Du côté des investisseurs patrimoniaux, la SCPI LOG IN gérée par Theoreim a signé au deuxième trimestre 2026 sa plus grande opération depuis sa création avec l’acquisition d’un entrepôt logistique de 10 301 mètres carrés à Grenade, s’ajoutant à une acquisition précédente dans l’agglomération de Séville. Un signal fort : l’Andalousie s’impose comme un marché logistique émergent, aux côtés des hubs traditionnels de Madrid et Barcelone.

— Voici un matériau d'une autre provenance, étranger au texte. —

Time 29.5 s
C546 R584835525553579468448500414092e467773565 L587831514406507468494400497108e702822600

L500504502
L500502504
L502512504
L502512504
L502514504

Selon Mordor Intelligence, le marché 3PL espagnol, la logistique externalisée, est évalué à 15,05 milliards de dollars en 2026 et devrait croître à un rythme annuel de 4,43 % pour atteindre 18,7 milliards de dollars d’ici 2031. Le commerce électronique représentait 27 % de ce marché en 2025, avec un taux de croissance annuel projeté de 6,25 % pour l’alimentation et les boissons, deux secteurs qui tirent la demande de surfaces froides et de logistique urbaine de proximité.
Un secteur de transport sous pression, un modèle en mutation
Si l’immobilier logistique attire les capitaux, le secteur du transport qui le fait vivre traverse une période difficile. Le marché espagnol du transport routier de marchandises progresse d’environ 3,2 % en volume en 2026, une avancée réelle par rapport à un 2025 faible, mais la rentabilité reste au plus bas. Selon Powerload Blog, les coûts d’exploitation ont augmenté de 17,6 % en glissement annuel au premier trimestre, sous l’effet combiné de la flambée du carburant et des pressions salariales.

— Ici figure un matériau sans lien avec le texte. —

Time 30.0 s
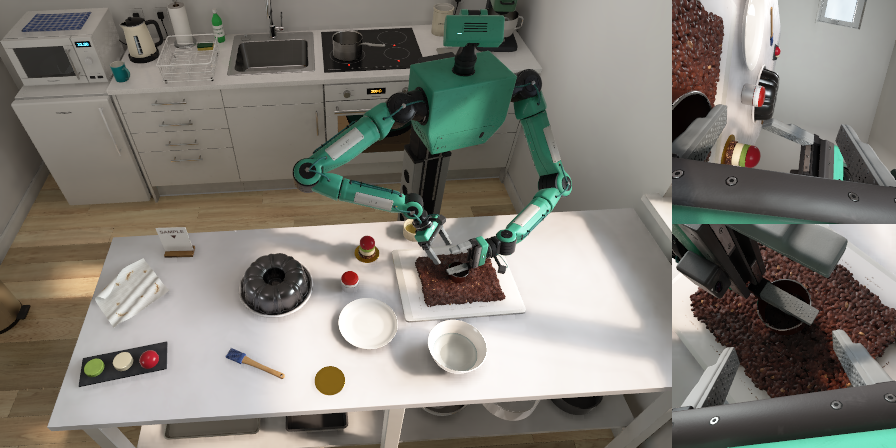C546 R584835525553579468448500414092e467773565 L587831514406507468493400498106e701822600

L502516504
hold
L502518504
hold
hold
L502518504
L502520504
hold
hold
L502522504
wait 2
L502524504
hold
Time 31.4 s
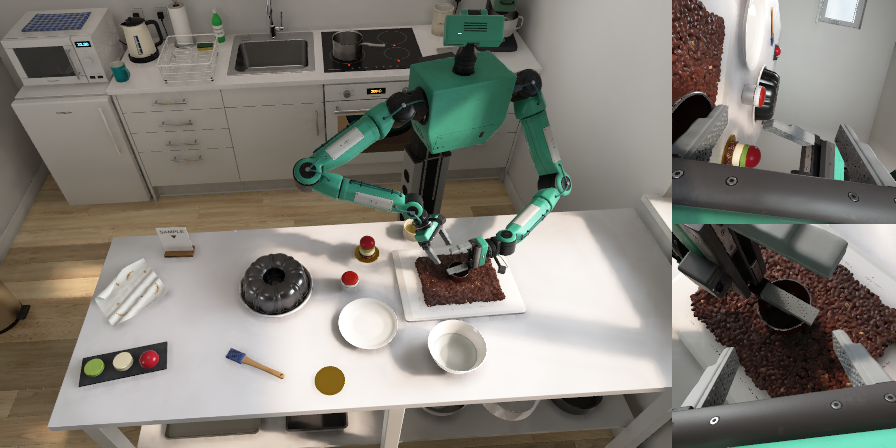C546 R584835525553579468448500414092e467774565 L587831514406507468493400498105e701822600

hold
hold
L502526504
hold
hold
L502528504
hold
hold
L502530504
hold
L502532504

La digitalisation des flottes et les investissements dans la durabilité s’imposent comme les grands leviers de transformation. Plusieurs plateformes intermodales prioritaires sont en cours de développement par Adif, notamment à Barcelone, Valence, Madrid, Valladolid, Séville, Vitoria et Saragosse, dans le cadre du plan « Marchandises 30 » qui vise à porter la part du rail dans le transport terrestre de marchandises de 3,6 % à 10 % d’ici 2030.

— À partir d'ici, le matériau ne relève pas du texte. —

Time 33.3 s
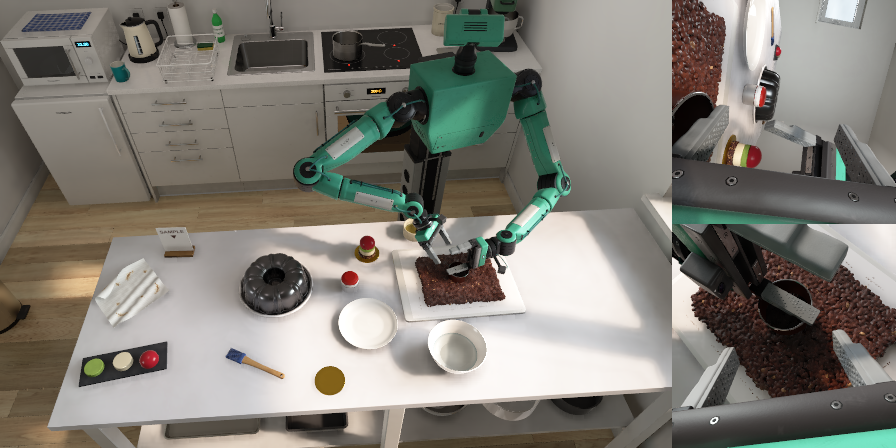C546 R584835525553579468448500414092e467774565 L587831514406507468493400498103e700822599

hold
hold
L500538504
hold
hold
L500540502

Selon le 5e Baromètre Adecco sur la productivité, le secteur des transports obtient 63,5 points sur 100 en 2026, au-dessus de la moyenne nationale de 58,6, signe d’une efficacité opérationnelle en progression, même si les fragilités structurelles persistent. L’Espagne se trouve à un moment charnière : son immobilier logistique n’a jamais été aussi désirable, mais l’infrastructure de transport qui le dessert doit encore se moderniser en profondeur pour tenir ses promesses.